Forum for Science, Industry and Business

Sponsored by:     3M 
Search our Site:

 

Women with breast cancer who choose preventive mastectomies

20.03.2006


Most women with cancer in one breast who decide to have the unaffected breast removed along with the diseased breast don’t regret the decision and have a quality of life equal to patients who didn’t have a preventive mastectomy, according to a survey of breast cancer survivors.

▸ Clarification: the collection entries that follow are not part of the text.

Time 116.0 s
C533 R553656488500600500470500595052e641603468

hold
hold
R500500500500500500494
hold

"A large majority of women were satisfied with their decisions to have the preventive mastectomy in addition to their primary breast cancer treatment," said Ann Geiger, Ph.D., lead author, from Wake Forest University School of Medicine. "And women who had the preventive mastectomy were equally content with their quality of life as women who didn’t."

The study is reported today in the Journal of Clinical Oncology. It was conducted by six health care systems that participate in the National Cancer Institute-funded Cancer Research Network, whose goal is to conduct research that transforms cancer care and prevention. Geiger was at Kaiser Permanente Southern California, one of the six study sites, when the research was conducted.

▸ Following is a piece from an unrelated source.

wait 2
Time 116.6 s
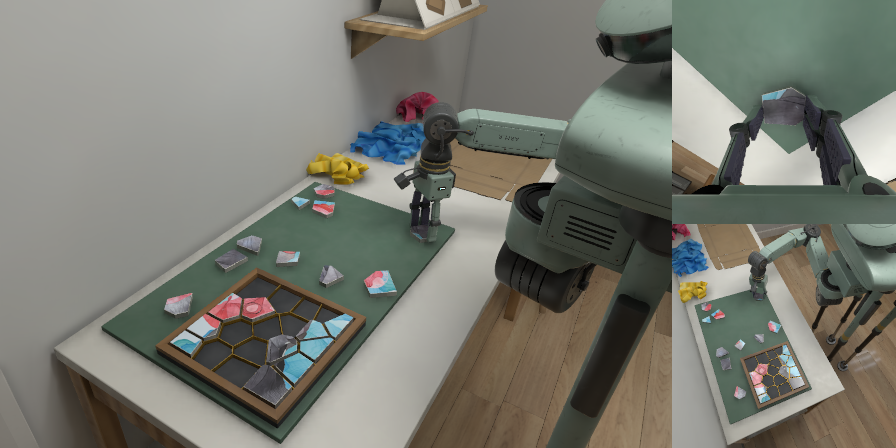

The survey, which took about 10 to 15 minutes to complete, was designed to measure contentment with quality of life, body image, sexual satisfaction, breast cancer concern, depression and health perception. It involved 519 women with cancer in one breast who chose to have preventive mastectomy in addition to regular cancer treatment and 61 breast cancer survivors who had only the affected breast treated. All women had been diagnosed from 1979 to 1999.

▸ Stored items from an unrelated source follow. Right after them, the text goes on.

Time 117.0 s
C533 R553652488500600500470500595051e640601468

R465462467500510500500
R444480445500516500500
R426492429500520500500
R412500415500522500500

Results showed that a large majority of women (86.5 percent) who had the procedure were satisfied with their decision. The majority of all women (75 percent) reported "very much" or "quite a bit" of contentment with quality of life, regardless of whether or not they had undergone the preventive mastectomy.

While less contentment with quality of life was not associated with the preventive mastectomy, it was linked with poor general health perception, symptoms of depression, body image issues and feeling the need to avoid thoughts about breast cancer.

The survey results also revealed that while concerns about breast cancer were common among all the women, they were less common in women who had the preventive mastectomy. Nearly 75 percent of women who didn’t have the preventive mastectomy reported concerns about breast cancer, compared to half of women who had the mastectomy.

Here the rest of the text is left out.